On the road home Leonardo noticed the rain getting heavier. He began walking faster. The night was closed, leaving no crack for escape, and no smell was rising from the asphalt. Rounding the last bend, he recognized the lighted window of his kitchen. That had not happened since he was a child.
“Papa?”
“Yes.”
“Have I woken you?”
“No, just resting my eyes a bit.”
“Have you finished your book?”
“Nearly. It’s excellent.”
“Do you really mean that?”
“Yes, I really think it is. What have you been doing?”

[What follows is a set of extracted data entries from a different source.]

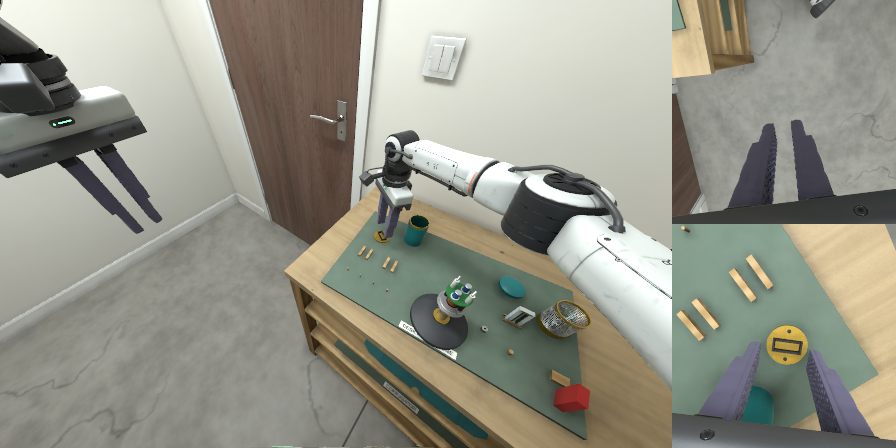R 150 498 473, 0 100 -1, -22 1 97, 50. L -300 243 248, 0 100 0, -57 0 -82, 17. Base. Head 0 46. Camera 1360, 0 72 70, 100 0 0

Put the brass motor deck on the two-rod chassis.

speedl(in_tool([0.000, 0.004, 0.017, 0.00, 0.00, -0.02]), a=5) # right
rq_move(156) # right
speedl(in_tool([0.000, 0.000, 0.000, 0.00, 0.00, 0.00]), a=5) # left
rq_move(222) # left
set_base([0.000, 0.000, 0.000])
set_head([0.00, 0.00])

“Translating a bit of Latin, but I need a walk now. Would you like to come?”
“Alberto?”
“He’s in his room. Shall I ask him?”
“Yes. See what he says.”
He heard the door slide back and Lucia’s footsteps moving through the house. The sky was a ragged white, and puffs of mist were floating over the forest, just touching the tops of the trees. He stretched his legs, trying to shake off the sluggishness that had come over him immediately after lunch. A bird was still singing in the clump of acacias behind the storehouse. He had always admired writers who understood flying creatures and trees, not to mention those who were capable of writing knowledgeably about trails of animal droppings, but he had never managed to master
such knowledge himself, and for his own books he had trusted the series Know Your Plants, Know Your Herbs, and Know Your Animals. The last one was divided into three volumes and was dedicated to large mammals, small mammals, and insects, which in the end turned out not to be animals at all. It had been enough for most of his readers to think of him as a wise man profoundly symbiotic with nature.
He heard the door behind him open, then close. Lucia passed him and went to lean against one of the roof supports.
“Did you tell him he can stop and play at the river?” Leonardo asked her.
“Yes, but he’d rather stay in his room with his game.”
They gazed at the river, swollen by the rain of the last few weeks. It was flowing slowly toward the valley, carrying on its brown waters large branches and stains of scum. The unknown bird had stopped singing either because it was tired or because it was satisfied.
“Did I like having a bath when I was little?” Lucia asked.
Leonardo looked at her back: under her cream-colored top it formed a perfect triangle, divided into two exactly equal halves by her long tail of hair. Her grandmother, Leonardo’s mother, had had the same shining black hair and clear skin. It was not unusual in those hills, and someone said it was a result of the Arab invasions. Lucia nearly always kept her hair gathered into a ponytail by a red rubber band. The only times Leonardo had ever seen it loose was when she had washed it and was sitting by the stove to let it dry. As she did so, she read a novel written a few years before by an American folk musician who had been a baseball player and a tireless traveler. Someone had called him the heir of Bob Dylan just as the young Bob Dylan had been the heir of Woody Guthrie, and several coincidences made it clear this was no meaningless idea.
Bob Dylan as a boy had gone to see Guthrie in the sanatorium during the last days of his life and had sung his own songs to him, and in the same way the young Isaiah Jones had been to Bob’s house several times in the months before Dylan’s death. Many claimed those meetings had ensured the passing on of the great popular American narrative message. This had struck Leonardo at the time, and he had written about it in a daily paper. He had admitted in his article that what had most attracted him in Isaiah’s songs, as in Dylan’s and earlier in Guthrie’s, had been a sense of wonder he did not understand but intuited. Like seeing a perfect naked body through frosted glass. A vision full of promise for the future. When he listened to their songs he understood how the first readers of the Bible must have felt, when there was a kingdom to be conquered and still the chance of spending long nights forging the swords for the battles ahead. The songs of those three gave hope.